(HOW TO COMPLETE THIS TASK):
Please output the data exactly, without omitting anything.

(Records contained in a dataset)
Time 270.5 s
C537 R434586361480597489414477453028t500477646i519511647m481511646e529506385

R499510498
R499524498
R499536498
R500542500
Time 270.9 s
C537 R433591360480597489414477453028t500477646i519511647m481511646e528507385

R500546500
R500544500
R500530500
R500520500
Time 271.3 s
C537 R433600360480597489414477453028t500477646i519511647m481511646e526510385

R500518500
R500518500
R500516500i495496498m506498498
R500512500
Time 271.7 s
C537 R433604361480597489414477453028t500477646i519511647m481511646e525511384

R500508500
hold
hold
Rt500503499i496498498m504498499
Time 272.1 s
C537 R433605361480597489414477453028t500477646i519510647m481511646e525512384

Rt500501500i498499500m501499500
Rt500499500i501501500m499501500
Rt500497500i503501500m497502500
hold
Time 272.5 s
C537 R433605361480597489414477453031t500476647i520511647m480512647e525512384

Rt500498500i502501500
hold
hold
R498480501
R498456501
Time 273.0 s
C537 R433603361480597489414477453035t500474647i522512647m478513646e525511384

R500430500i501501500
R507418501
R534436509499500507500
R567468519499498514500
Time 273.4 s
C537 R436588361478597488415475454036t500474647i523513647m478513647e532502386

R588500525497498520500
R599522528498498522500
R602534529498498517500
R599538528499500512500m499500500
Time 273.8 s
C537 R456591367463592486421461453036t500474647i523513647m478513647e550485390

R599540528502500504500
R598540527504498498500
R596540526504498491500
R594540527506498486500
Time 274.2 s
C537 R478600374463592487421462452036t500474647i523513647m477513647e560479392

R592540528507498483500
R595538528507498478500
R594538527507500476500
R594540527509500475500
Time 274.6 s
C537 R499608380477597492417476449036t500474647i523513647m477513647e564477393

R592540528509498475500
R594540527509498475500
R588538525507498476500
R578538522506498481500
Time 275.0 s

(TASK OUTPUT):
Time 270.5 s
C537 R434586361480597489414477453028t500477646i519511647m481511646e529506385

R499510498
R499524498
R499536498
R500542500
Time 270.9 s
C537 R433591360480597489414477453028t500477646i519511647m481511646e528507385

R500546500
R500544500
R500530500
R500520500
Time 271.3 s
C537 R433600360480597489414477453028t500477646i519511647m481511646e526510385

R500518500
R500518500
R500516500i495496498m506498498
R500512500
Time 271.7 s
C537 R433604361480597489414477453028t500477646i519511647m481511646e525511384

R500508500
hold
hold
Rt500503499i496498498m504498499
Time 272.1 s
C537 R433605361480597489414477453028t500477646i519510647m481511646e525512384

Rt500501500i498499500m501499500
Rt500499500i501501500m499501500
Rt500497500i503501500m497502500
hold
Time 272.5 s
C537 R433605361480597489414477453031t500476647i520511647m480512647e525512384

Rt500498500i502501500
hold
hold
R498480501
R498456501
Time 273.0 s
C537 R433603361480597489414477453035t500474647i522512647m478513646e525511384

R500430500i501501500
R507418501
R534436509499500507500
R567468519499498514500
Time 273.4 s
C537 R436588361478597488415475454036t500474647i523513647m478513647e532502386

R588500525497498520500
R599522528498498522500
R602534529498498517500
R599538528499500512500m499500500
Time 273.8 s
C537 R456591367463592486421461453036t500474647i523513647m478513647e550485390

R599540528502500504500
R598540527504498498500
R596540526504498491500
R594540527506498486500
Time 274.2 s
C537 R478600374463592487421462452036t500474647i523513647m477513647e560479392

R592540528507498483500
R595538528507498478500
R594538527507500476500
R594540527509500475500
Time 274.6 s
C537 R499608380477597492417476449036t500474647i523513647m477513647e564477393

R592540528509498475500
R594540527509498475500
R588538525507498476500
R578538522506498481500
Time 275.0 s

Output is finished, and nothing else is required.